Deweloperzy za ukochanym życiem IS Strange Series rzucili światło na decyzję o wydaniu nadchodzącej gry Lost Records, w dwóch oddzielnych częściach. To podejście, które może na początku wydawać się niekonwencjonalne, jest napędzane zarówno motywacjami twórczymi, jak i praktycznymi mającymi na celu zwiększenie ogólnego doświadczenia gracza.
Zespół Life Is Strange uważa, że podzielenie gry na dwa segmenty pozwoli na bardziej ukierunkowane opowiadanie historii i lepsze tempo. Struktując w ten sposób narrację, mogą głębiej badać rozwój postaci i kluczowe tematy bez przytłaczających graczy z rozszerzonym czasem gry jednocześnie. Ten format oferuje również elastyczność w udoskonaleniu każdej części na podstawie informacji zwrotnej od gracza przed wydaniem drugiego odcinka, zapewniając bardziej dostosowane wrażenia.
Z perspektywy produkcyjnej podział gry pomaga utrzymać wysokiej jakości standardy oczekiwane przez fanów serii. Daje to zespołowi programistów niezbędny czas na polską mechanikę rozgrywki, wizualizacje i projektowanie audio, co skutkuje bardziej spójnym i wciągającym doświadczeniem. Ponadto podejście to jest zgodne z obecnymi trendami w gier epizodycznych, w których rozłożone wydania pomagają utrzymać zaangażowanie gracza przez dłuższy czas.

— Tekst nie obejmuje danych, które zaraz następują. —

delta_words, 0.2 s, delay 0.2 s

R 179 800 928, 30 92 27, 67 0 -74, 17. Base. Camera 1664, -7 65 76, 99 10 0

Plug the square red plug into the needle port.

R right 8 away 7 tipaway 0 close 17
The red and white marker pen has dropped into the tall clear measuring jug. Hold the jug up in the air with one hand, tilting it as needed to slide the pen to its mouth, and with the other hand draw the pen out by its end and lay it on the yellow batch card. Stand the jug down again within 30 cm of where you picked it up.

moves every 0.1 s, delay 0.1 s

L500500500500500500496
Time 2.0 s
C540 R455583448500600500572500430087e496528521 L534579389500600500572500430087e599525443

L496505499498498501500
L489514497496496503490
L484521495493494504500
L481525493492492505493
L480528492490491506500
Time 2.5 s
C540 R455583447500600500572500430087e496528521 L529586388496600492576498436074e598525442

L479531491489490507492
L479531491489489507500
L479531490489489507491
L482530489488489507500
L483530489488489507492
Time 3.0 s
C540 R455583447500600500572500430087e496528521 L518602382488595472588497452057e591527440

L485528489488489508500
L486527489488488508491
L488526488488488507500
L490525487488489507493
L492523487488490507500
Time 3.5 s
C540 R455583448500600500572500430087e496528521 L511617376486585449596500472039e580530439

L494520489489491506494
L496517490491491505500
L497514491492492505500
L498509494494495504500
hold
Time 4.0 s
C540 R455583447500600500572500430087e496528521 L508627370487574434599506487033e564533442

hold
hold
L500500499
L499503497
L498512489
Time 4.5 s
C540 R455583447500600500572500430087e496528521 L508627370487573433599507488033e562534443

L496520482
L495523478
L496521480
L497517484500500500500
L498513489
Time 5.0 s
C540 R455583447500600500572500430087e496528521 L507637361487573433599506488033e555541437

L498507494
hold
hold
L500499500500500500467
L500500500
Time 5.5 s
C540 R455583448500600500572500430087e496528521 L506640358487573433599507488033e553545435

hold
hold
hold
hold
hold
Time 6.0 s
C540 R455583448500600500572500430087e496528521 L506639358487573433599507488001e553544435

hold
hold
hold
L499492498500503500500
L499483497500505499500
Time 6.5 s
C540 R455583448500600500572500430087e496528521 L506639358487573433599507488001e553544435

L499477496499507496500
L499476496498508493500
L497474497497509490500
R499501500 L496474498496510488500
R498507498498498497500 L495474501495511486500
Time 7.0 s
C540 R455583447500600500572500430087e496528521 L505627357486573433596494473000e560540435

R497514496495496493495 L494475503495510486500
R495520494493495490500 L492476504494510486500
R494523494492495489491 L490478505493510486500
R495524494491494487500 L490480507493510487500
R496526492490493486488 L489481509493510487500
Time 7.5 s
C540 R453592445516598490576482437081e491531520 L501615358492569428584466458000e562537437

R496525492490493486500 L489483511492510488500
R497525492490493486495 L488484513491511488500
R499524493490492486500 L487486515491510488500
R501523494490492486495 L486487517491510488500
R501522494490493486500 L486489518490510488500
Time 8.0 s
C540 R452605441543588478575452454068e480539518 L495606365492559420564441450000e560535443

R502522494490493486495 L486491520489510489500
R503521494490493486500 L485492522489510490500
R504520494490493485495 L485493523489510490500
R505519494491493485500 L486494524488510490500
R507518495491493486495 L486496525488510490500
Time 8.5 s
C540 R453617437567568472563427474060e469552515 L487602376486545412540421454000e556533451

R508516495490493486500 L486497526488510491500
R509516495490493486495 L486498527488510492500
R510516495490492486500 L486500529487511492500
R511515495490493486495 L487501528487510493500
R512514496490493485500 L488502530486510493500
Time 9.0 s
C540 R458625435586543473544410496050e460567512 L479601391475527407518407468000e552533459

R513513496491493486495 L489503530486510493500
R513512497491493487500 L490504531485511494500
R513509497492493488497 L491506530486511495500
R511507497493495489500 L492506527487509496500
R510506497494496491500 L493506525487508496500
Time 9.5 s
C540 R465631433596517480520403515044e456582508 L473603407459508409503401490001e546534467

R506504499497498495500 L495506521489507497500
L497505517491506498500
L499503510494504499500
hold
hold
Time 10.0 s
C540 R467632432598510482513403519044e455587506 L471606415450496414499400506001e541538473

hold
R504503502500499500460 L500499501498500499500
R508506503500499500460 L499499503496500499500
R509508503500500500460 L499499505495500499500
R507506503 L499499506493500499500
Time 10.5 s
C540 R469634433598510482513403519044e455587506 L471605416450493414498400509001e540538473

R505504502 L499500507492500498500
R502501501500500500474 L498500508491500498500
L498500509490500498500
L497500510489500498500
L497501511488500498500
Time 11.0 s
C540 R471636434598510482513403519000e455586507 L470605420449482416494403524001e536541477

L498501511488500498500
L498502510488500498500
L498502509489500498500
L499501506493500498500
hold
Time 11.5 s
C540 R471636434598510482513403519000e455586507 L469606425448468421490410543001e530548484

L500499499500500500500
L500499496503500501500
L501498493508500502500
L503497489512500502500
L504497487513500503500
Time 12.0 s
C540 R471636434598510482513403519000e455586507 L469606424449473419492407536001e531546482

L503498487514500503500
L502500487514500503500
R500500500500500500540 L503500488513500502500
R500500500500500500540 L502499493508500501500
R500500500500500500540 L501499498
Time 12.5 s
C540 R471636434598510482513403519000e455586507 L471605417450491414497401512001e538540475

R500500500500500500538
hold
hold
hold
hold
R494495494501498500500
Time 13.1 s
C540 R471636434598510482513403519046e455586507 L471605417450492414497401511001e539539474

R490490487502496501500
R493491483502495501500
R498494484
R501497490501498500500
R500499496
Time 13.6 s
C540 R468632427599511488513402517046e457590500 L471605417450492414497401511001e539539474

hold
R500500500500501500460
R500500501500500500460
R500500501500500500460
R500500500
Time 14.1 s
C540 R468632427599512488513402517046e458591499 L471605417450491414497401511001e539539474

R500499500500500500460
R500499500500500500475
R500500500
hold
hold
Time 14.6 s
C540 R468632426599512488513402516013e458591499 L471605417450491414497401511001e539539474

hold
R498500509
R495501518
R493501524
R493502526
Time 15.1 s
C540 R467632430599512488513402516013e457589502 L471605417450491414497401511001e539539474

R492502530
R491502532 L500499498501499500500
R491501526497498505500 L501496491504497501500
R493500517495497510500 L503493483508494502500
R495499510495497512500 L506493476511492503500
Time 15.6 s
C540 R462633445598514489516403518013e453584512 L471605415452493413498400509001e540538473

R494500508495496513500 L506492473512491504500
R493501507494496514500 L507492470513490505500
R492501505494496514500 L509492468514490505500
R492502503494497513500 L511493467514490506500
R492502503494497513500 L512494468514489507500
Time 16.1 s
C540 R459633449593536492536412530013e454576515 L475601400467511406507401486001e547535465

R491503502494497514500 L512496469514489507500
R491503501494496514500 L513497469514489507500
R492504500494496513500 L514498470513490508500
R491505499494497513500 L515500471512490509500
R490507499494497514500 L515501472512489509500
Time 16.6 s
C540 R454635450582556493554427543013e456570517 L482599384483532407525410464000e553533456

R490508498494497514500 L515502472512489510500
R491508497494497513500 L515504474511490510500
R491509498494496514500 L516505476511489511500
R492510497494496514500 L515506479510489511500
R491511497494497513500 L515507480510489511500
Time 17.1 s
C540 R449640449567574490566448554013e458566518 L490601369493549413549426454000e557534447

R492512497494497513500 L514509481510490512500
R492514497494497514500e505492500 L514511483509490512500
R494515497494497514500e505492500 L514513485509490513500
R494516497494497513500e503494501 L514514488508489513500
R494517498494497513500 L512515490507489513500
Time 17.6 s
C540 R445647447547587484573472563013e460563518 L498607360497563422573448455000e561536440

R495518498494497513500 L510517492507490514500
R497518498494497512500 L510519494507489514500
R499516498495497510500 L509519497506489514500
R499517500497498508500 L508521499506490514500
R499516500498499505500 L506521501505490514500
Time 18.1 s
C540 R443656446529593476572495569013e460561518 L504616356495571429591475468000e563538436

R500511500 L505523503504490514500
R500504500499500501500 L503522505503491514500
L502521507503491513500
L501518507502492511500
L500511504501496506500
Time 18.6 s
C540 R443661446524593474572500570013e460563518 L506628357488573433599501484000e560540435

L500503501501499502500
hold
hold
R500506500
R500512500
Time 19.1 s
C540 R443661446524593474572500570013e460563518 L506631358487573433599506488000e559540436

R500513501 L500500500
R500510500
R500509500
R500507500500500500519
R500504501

Dla fanów z niecierpliwością oczekują kolejnej części w Life Is Strange wszechświata, decyzja ta obiecuje bardziej wyrafinowane i wpływowe doświadczenie. Podczas gdy niektórzy mogli preferować jedno, kompletne wydanie, zrozumienie uzasadnienia programistów podkreśla ich zaangażowanie w dostarczanie wysokiej jakości produktu, który pozostaje wierny korzeniom serii. W miarę pojawiania się więcej szczegółów na temat obu części, emocje nadal buduje się na to, co czeka w tym nowym rozdziale ukochanej franczyzy.